Enfin, si vous avez un pota­ger, sachez que les amphibiens y occupent un rôle im­portant. «Comme les abeilles, ils sont de véritables auxiliaires du jardin. Ils mangent notam­ment des limaçons et différents insectes qui peuvent endomma­ger les plantations. » Attention toutefois aux chats. Ceux-ci prennent un malin plaisir à «jouer » avec crapauds et autres salamandres…

Mais aussi...

Quelles espèces ? Dans notre région, on retrouve notamment la grenouille rousse, le crapaud commun, le triton alpestre, au ventre orange, et le triton ponctué. «Ce dernier est beaucoup plus rare, assure Alain Gouverneur. Je l’ai par exemple déja aperçu aux abords du plan d’eau, installé au sein du potager de Saint-Germain, tenu par le CPAS de Pepinster. Et j’en ai un de chaque sorte qui vit dans mon jardin depuis plusieurs années.» le triton crêté a quant à lui presque disparu. «Toutefois, il semble que l’on en voit encore en Eiffel.»

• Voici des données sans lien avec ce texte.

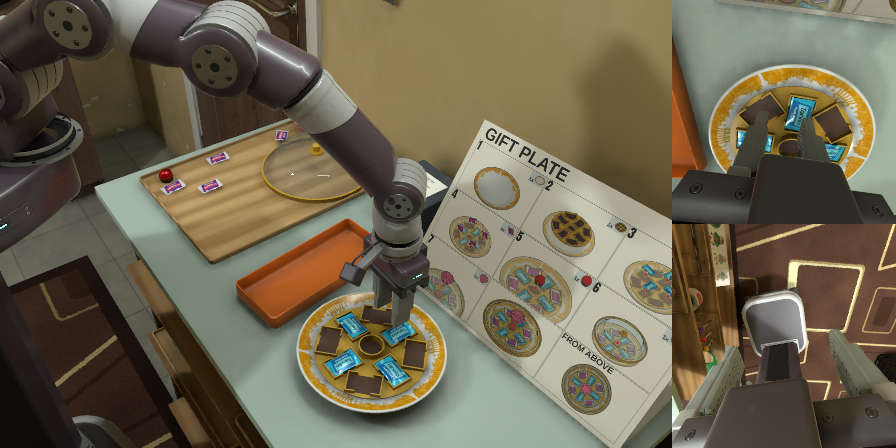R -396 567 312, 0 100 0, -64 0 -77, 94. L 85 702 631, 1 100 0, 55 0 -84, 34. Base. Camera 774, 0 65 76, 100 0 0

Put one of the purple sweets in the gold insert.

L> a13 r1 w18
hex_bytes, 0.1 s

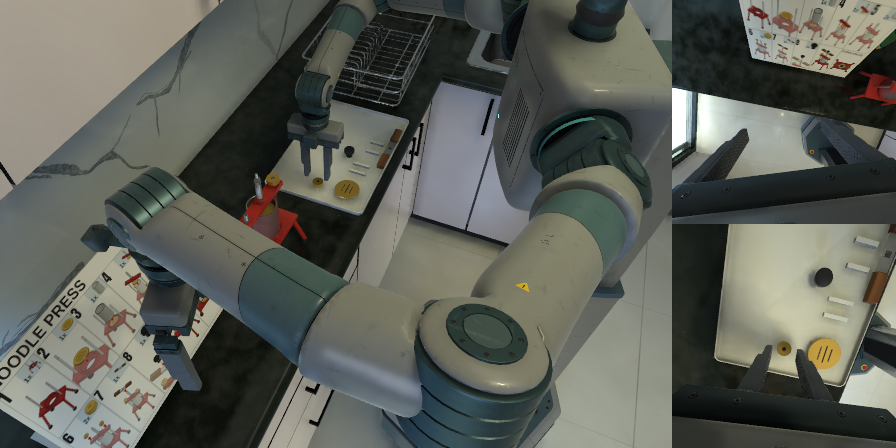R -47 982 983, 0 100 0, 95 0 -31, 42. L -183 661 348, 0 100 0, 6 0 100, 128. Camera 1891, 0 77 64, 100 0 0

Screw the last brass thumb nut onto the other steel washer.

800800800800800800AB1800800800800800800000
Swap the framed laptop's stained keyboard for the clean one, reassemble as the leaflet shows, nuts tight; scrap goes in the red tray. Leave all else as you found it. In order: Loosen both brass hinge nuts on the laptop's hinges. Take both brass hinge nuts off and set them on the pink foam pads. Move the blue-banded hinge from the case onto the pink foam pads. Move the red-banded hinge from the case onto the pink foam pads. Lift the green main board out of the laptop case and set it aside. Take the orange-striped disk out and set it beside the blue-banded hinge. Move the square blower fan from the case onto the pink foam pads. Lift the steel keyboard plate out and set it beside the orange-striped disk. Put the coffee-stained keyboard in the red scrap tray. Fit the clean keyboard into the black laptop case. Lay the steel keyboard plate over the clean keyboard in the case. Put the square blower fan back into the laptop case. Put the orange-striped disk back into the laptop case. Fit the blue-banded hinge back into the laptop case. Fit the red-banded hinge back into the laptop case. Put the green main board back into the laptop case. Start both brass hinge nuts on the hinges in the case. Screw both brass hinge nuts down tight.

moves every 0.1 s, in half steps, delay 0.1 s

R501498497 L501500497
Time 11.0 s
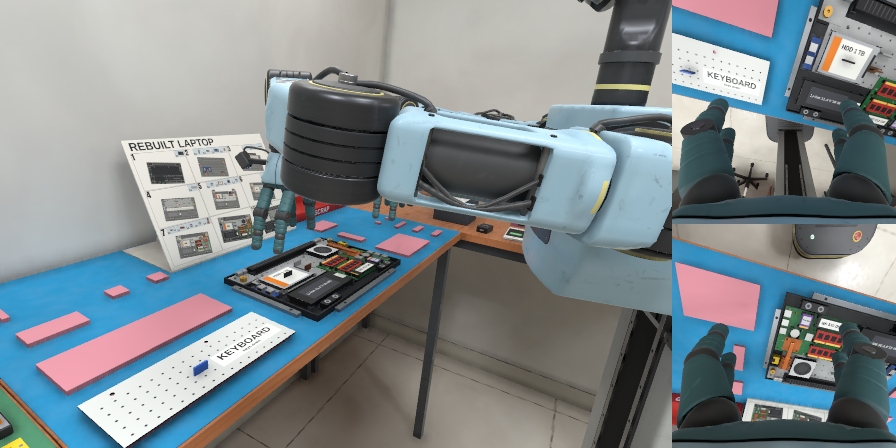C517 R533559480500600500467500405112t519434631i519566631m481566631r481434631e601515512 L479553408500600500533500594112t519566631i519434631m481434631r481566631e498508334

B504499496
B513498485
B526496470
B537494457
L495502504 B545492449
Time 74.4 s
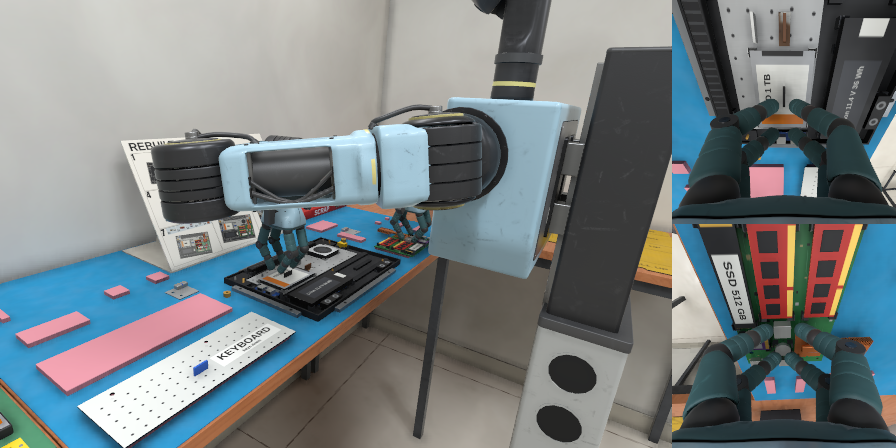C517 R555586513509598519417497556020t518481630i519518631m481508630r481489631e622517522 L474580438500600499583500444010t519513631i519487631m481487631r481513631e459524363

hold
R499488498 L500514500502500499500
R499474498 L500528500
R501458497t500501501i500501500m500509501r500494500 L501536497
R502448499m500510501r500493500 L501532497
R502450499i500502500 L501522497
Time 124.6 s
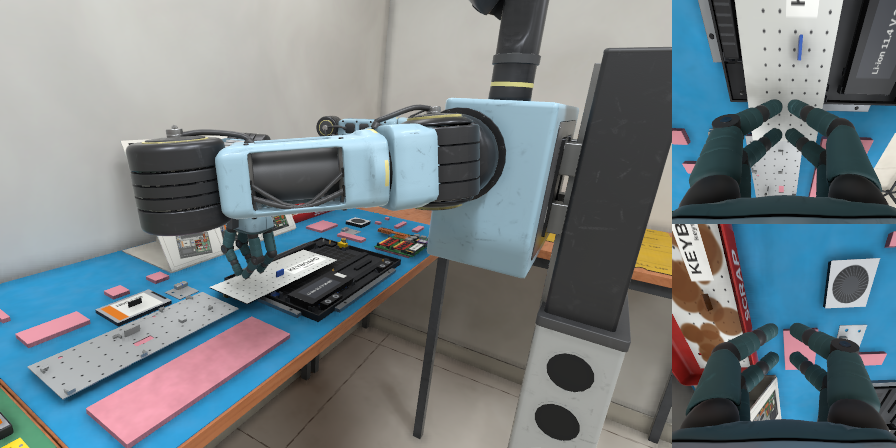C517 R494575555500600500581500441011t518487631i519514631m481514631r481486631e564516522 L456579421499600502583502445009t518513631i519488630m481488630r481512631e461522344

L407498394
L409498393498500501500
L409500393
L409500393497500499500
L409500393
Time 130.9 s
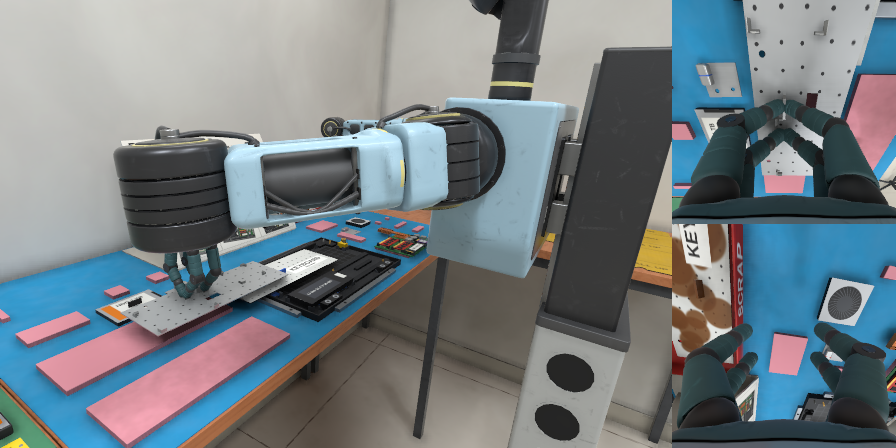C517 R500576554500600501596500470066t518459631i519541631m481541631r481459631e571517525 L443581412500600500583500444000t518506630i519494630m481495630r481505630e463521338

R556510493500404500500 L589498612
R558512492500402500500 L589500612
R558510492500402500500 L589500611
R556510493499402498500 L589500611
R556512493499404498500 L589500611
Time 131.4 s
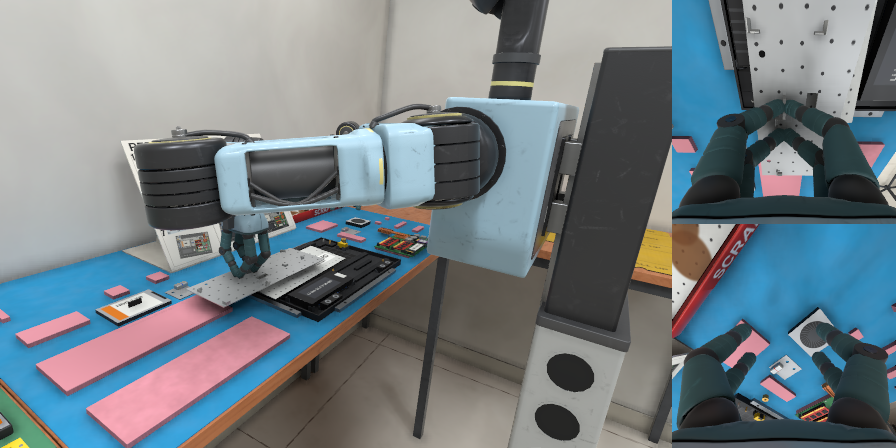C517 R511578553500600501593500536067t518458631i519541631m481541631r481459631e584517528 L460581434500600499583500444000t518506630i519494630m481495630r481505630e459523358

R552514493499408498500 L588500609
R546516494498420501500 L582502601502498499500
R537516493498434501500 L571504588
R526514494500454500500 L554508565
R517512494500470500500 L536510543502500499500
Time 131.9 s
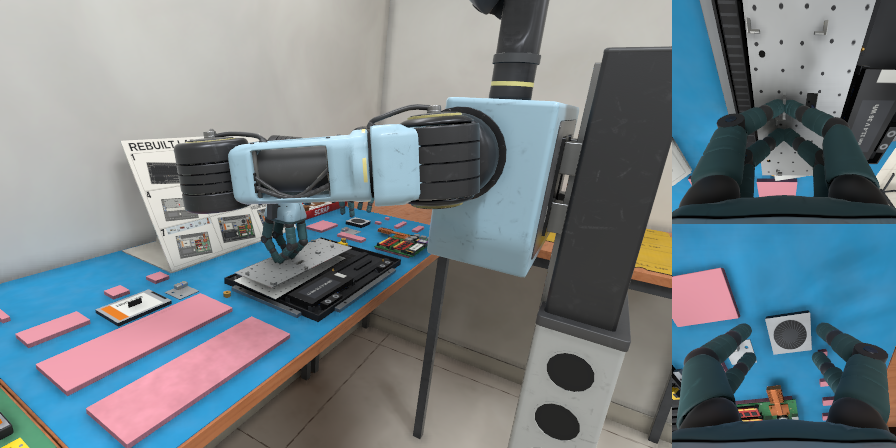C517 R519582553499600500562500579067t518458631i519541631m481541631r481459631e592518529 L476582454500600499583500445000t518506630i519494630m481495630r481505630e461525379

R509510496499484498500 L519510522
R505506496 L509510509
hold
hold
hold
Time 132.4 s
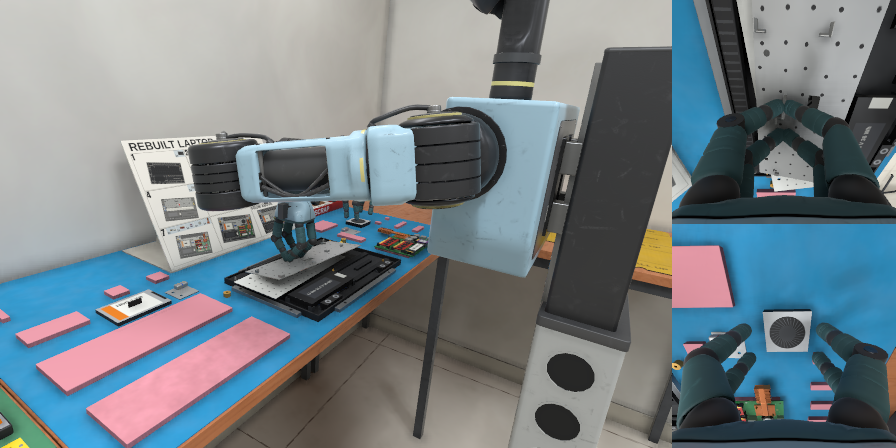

D’autres nuisibles Il n’y a pas que la pollution et les pesticides qui affectent les batraciens. «Un champignon aquatique originaire d’Asie s’est propagé chez nous. Celui-ci est un véritable parasite des amphibiens.» Il est d’ailleurs tenu responsable du déclin des populations en Europe depuis 2009.

Les chiffres Alain Gouverneur l’affirme, 30 % des espèces d’amphibiens sont actuellement en voie de d’extinction. «D’après l’Union internationale pour la conservation de la nature, 160 espèces sur 6000 recensées ont d’ores et déja disparu».

Il transforme un aquarium en tableau

En plus de s’occuper des poissons et amphibiens des jardins, Alain Gou­verneur prend également des plus traditionnels aqua­riums. Il pratique en effet l’aquascaping, un hobby en­core assez méconnu. «En gros, cela veut dire que je recrée un décor aquatique à l’intérieur d’un aquarium, avec des plan­tes adaptées ainsi que des ro­ches et du sable, afin de donner une impression de tableau », précise celui-ci. Tout en veillant aussi à coller au maximum au biotope natu­rel des espèces. « On recrée en quelque sorte le milieu qu’ils occupaient à l’origine.»

Et cela donne parfois des paysages impressionnants, dignes de récifs tropicaux ou de petites jungles. « On s’adapte évidemment en fonc­tion de s’il s’agit des poissons d’eau chaude ou d’eau froide». Un service, très esthétique, qu’il propose également aux particuliers qui souhaitent redessiner complètement leur aquarium. «Sur base d’un forfait, je peux notamment procéder à une création sur-me­sure en fonction du matériel que possède la personne mais aussi à l’entretien des différents élé­ments. » De quoi apporter une touche apaisante et na­turelle à son intérieur.